Figure 1 – F. Holland Day, “The Last Seven Words of Christ, 1898,” from the Wikimedia Commons and in the public domain in the United States because it is more than 70 years old.
There is an intimate exhibition of pictorialist photography at Boston’s Museum of Fine Arts that runs through February 22, 2015, entitled “Truth and Beauty.” This exhibition celebrates the museum’s recent acquisition of four major works related to the Boston leader of the movement, F. Holland Day. His The Seven Last Words (1898) (see Figure 1), purchased in 2013 and three portraits of Day by Edward Steichen, James Craig Annan, and Clarence H. White.
For those of you not in the know, like myself, the last seven words of Christ refers not to seven parting words, but to seven parting phrases that bear deep meaning in Christianity. The last of these called “the words of reunion” are “Father, into your hands I commit my spirit!” Holland Day’s work is a small series of self portraits depicting the Christ upon the cross. The copy at the MFA is much more subtle than the one depicted in the figure from the Metropolitan Museum in NYC. Day’s work has been referred to as “an important touchstone of Modernist photography,” by the New York Time. Because of its small size and delicate toning it connects you with a very personal spiritual moment, even if you do not share the particular religious connotation. This, I believe, is because it relates to a universal pattern of human consciousness – that which Joseph Campbell refers to as one of the great monomyths or the “Masks of God.”
Pictorialism as a movement in photography that triumphed in the thirty year period from 1885-1915, and like so many intellectual movements owes its demise, in part, to the traumatic events of the First World War. Its ascendance coincided with the fiftieth anniversary of the invention of photography and to the threat of impending mediocrity to the art posed by George Eastman’s introsuction of the box camera in 1888. These were fifty years during which the debate in the art world was whether photography was merely a means of recording an image or itself a fine art. It was highly influenced by both classic traditions and the contemporary concept of fine painting as being a means of conveying emotion through moody out-of-focus, often misty, imagery.
The first use of the term pictorial, in the context of photography, came in 1869 in English photographer Henry Peach Robinson‘s “Pictorial Effect in Photography: Being Hints On Composition And Chiaroscuro For Photographers.” He defined this style in terms of the then centuries old term from Italian painting “chiaroscuro” referring to the use of dramatic lighting and shading to convey an expressive mood.” Robinson advocated “combination printing,” mixing elements from multi-negatives and heavily manipulating the final print or negative.
Pictorialists often advocated and practiced the use of what they referred to as “enobling processes.” They would alter the appearance of their photographs using gum or bromoil printing.
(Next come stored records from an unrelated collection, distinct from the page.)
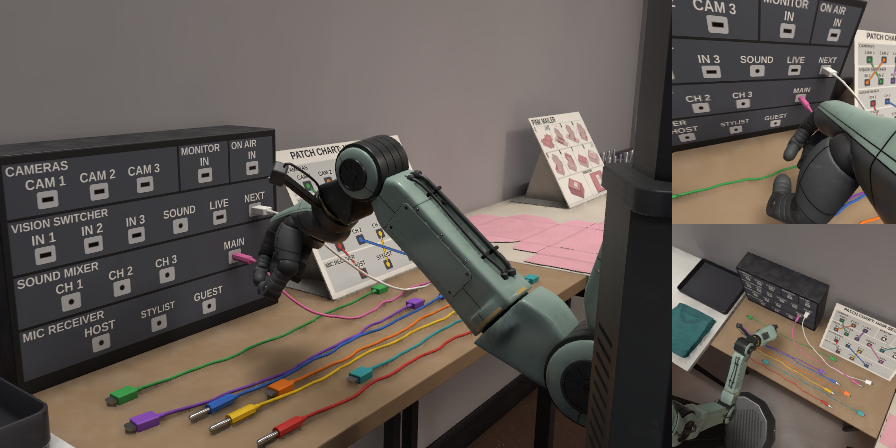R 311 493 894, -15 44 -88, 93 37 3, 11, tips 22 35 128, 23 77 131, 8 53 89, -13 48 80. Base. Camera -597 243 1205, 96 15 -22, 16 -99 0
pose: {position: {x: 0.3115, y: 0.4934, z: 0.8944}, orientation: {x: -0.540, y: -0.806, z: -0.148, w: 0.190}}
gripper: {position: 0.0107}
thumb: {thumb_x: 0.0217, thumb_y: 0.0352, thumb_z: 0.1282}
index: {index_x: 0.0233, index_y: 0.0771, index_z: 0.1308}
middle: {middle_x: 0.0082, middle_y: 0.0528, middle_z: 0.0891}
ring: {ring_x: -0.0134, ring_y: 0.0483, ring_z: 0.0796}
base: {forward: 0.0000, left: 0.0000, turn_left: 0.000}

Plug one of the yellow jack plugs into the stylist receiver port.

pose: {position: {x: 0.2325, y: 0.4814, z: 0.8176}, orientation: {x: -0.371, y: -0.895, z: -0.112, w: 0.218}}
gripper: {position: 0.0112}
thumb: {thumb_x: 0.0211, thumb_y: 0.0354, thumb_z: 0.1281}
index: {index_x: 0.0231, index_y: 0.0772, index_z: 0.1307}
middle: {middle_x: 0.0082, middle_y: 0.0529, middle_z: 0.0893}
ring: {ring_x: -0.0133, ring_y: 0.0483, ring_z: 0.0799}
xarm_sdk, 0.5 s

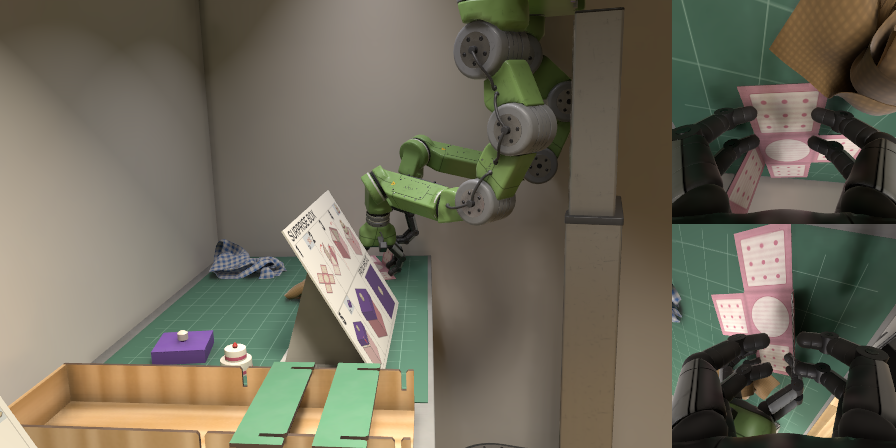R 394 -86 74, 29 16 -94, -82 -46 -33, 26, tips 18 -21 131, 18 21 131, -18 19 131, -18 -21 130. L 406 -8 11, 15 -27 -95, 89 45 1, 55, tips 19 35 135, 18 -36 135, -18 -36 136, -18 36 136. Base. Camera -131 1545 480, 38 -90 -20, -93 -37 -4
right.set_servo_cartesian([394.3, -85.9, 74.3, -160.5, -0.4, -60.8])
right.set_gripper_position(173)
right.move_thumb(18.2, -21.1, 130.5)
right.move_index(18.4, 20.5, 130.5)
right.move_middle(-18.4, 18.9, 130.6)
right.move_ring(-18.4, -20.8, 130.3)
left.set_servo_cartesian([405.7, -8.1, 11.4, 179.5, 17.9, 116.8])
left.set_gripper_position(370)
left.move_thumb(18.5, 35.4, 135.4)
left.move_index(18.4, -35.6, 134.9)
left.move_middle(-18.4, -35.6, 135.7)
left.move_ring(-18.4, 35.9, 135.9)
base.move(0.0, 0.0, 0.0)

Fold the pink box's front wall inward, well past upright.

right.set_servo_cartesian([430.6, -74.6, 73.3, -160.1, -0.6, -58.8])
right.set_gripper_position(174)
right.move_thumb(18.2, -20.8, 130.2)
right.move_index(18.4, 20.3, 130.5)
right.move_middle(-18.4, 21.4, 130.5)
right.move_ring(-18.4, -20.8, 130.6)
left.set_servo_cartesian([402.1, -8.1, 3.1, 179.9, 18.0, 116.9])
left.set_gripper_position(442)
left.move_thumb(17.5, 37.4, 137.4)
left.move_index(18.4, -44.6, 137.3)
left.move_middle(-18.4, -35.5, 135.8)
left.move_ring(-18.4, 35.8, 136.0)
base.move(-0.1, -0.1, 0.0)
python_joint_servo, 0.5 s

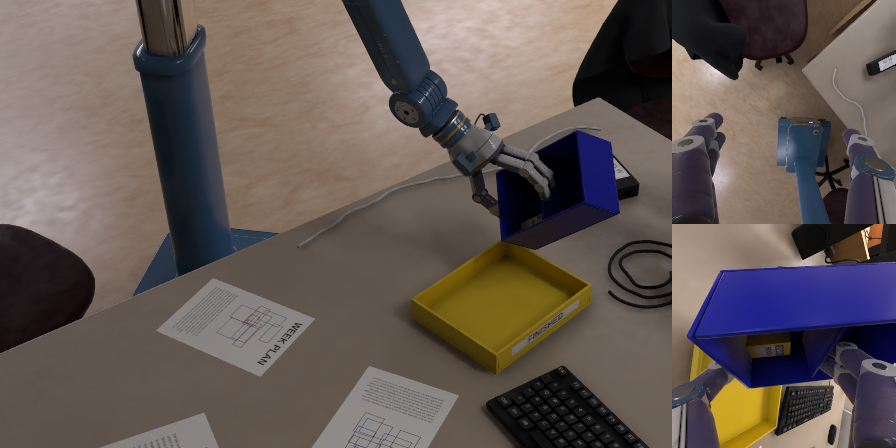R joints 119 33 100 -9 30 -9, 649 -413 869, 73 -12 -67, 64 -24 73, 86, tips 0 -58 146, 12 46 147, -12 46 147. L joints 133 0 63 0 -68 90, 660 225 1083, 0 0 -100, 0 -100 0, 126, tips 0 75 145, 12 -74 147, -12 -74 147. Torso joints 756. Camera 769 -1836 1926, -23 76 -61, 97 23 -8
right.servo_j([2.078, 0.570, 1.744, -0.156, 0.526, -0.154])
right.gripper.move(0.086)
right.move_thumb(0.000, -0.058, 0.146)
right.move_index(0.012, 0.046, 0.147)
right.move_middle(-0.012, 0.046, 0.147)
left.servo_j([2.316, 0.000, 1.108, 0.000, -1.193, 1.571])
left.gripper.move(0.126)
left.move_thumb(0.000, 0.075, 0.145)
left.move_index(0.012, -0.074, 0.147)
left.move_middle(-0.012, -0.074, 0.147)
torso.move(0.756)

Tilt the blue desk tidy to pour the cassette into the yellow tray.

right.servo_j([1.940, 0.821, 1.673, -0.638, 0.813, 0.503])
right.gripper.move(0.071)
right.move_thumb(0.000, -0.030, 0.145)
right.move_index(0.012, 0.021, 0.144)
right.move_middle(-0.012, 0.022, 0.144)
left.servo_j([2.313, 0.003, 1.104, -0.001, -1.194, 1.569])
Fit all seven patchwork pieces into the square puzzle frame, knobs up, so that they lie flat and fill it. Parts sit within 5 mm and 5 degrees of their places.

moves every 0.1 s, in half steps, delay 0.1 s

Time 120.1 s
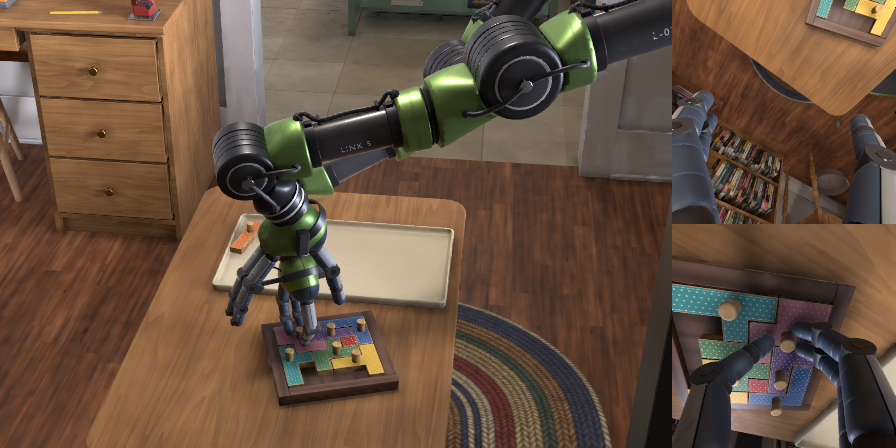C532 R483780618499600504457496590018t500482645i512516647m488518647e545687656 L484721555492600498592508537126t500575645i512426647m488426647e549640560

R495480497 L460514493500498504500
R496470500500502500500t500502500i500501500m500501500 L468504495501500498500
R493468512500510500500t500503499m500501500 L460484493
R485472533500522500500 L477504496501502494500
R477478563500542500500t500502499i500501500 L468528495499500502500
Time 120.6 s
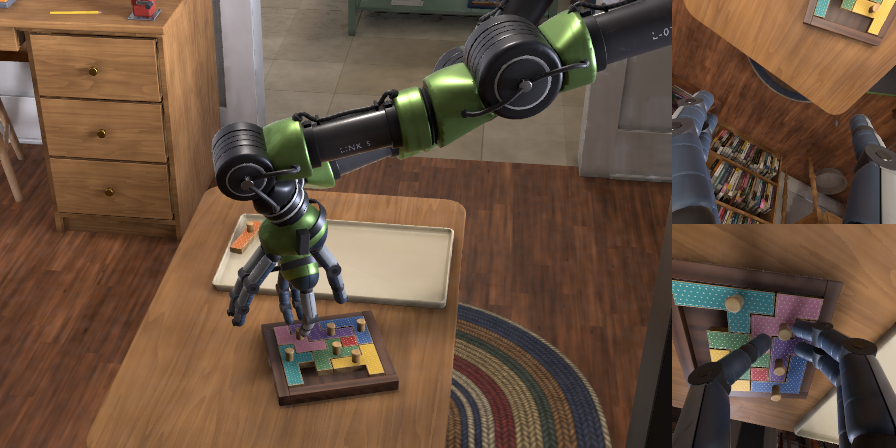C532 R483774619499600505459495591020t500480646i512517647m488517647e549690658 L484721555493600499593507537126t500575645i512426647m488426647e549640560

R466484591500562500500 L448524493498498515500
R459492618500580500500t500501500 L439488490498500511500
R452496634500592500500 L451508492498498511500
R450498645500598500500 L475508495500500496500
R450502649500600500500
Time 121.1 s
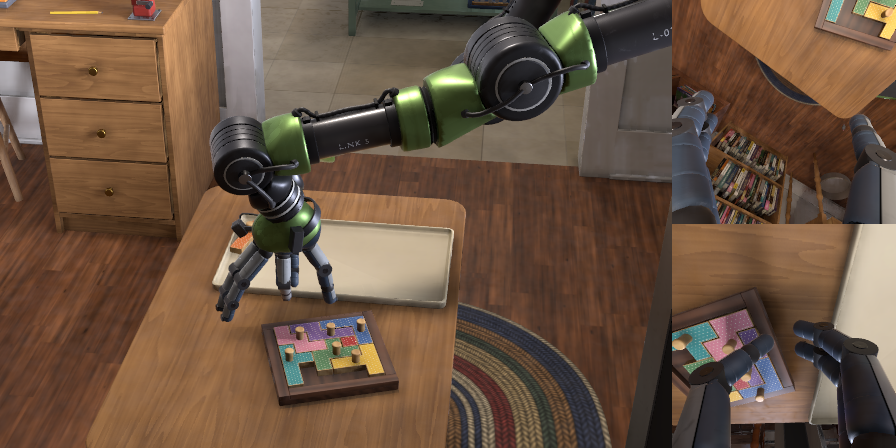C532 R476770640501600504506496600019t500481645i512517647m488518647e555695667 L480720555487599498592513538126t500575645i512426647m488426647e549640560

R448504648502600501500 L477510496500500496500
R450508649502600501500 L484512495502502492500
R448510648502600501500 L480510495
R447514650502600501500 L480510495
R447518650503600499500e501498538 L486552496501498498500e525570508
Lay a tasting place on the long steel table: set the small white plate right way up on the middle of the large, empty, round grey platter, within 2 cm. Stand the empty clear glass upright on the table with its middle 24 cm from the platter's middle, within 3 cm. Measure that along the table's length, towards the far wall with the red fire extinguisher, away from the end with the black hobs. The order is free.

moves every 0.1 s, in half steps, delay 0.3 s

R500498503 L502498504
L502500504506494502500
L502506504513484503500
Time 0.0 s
These are materials that stick to the emulsion and enabled the photographers to create highly moody effects and so much altered their images that they were often mistaken for drawings or lithographs. A classic pictorialist image of this type, that we have spoken extensively about before, is Edward Steichen’s “Flat Iron Building at Night, 1904.” It is probably a tribute to Steichen’s success with this image that today the blue versions are mistaken for early examples of color photography, which they are not. Another pictorialist photographer whom we have previously discussed is Annie Brigman. Among the striking images in the MFA exhibit is Alfred Stieglitz’s “The Hand of Man, 1902,” shown as Figure 2. It epitomizes the kind of moody imagery that defines pictorialism.
As noted, photography changed irrevocably with the world in 1914. However, the pictorialist movement, championed by such masters as Holland Day, Alfred Stieglitz, and Edward Steichen triumphed before photography evolved to its next phase. Their principal advocacy was to see photography accepted as a “fine art.” In 1910 the Albright Gallery in Buffalo bought 15 photographs from Stieglitz’ 291 Gallery.
As I’m writing this, I am revisiting the many wonderful works of the long career of Edward Steichen. A retrospective at the Whitney Museum in 2000-2001 in NYC began with his pictorialist images and ended with photographs like his “Matches and Match Boxes, 1926.” It demonstrates, on the one hand, how much art and photography have changed, and, on the other hand, how wonderful the medium is in its diversity.
Figure 2 – Alfred Stieglitz, “The Hand of Man, 1902.” From the Wikimediaxcommons and in the public domain because it was published before 1923.